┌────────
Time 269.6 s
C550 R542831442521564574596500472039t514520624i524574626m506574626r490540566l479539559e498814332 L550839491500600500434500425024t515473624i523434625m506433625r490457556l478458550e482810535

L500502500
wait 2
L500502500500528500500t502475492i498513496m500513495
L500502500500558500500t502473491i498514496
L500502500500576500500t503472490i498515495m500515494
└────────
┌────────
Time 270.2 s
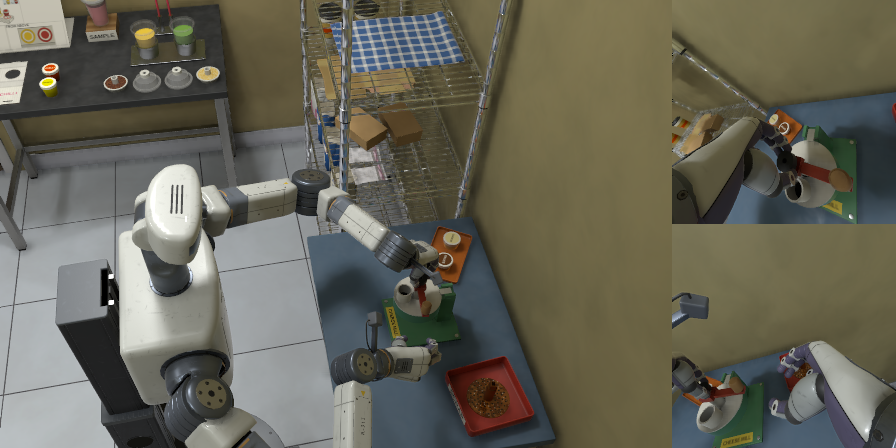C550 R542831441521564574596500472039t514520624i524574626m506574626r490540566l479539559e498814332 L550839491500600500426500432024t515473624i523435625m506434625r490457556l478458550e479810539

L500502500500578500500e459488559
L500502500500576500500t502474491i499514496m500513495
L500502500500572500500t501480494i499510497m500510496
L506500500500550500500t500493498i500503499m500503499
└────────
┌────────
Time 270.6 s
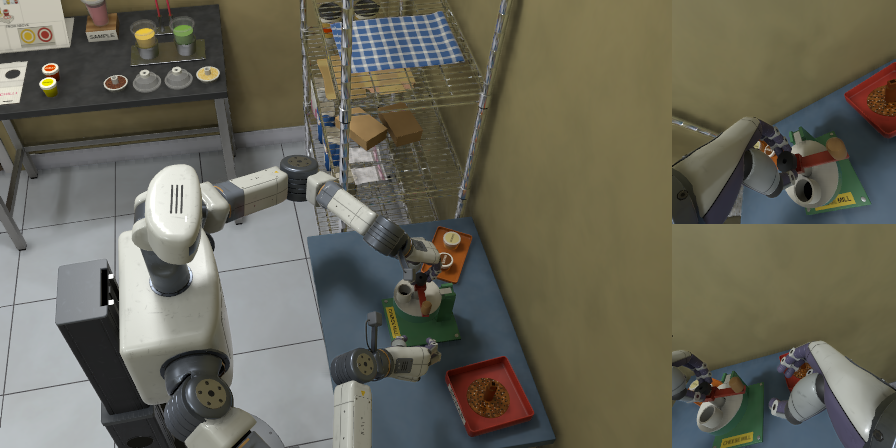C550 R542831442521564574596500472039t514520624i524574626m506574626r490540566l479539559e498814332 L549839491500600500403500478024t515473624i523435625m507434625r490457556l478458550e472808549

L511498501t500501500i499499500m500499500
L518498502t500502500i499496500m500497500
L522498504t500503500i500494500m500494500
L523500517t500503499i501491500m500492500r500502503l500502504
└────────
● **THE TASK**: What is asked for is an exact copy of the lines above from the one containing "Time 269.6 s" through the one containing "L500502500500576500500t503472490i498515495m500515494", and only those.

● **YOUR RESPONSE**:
Time 269.6 s
C550 R542831442521564574596500472039t514520624i524574626m506574626r490540566l479539559e498814332 L550839491500600500434500425024t515473624i523434625m506433625r490457556l478458550e482810535

L500502500
wait 2
L500502500500528500500t502475492i498513496m500513495
L500502500500558500500t502473491i498514496
L500502500500576500500t503472490i498515495m500515494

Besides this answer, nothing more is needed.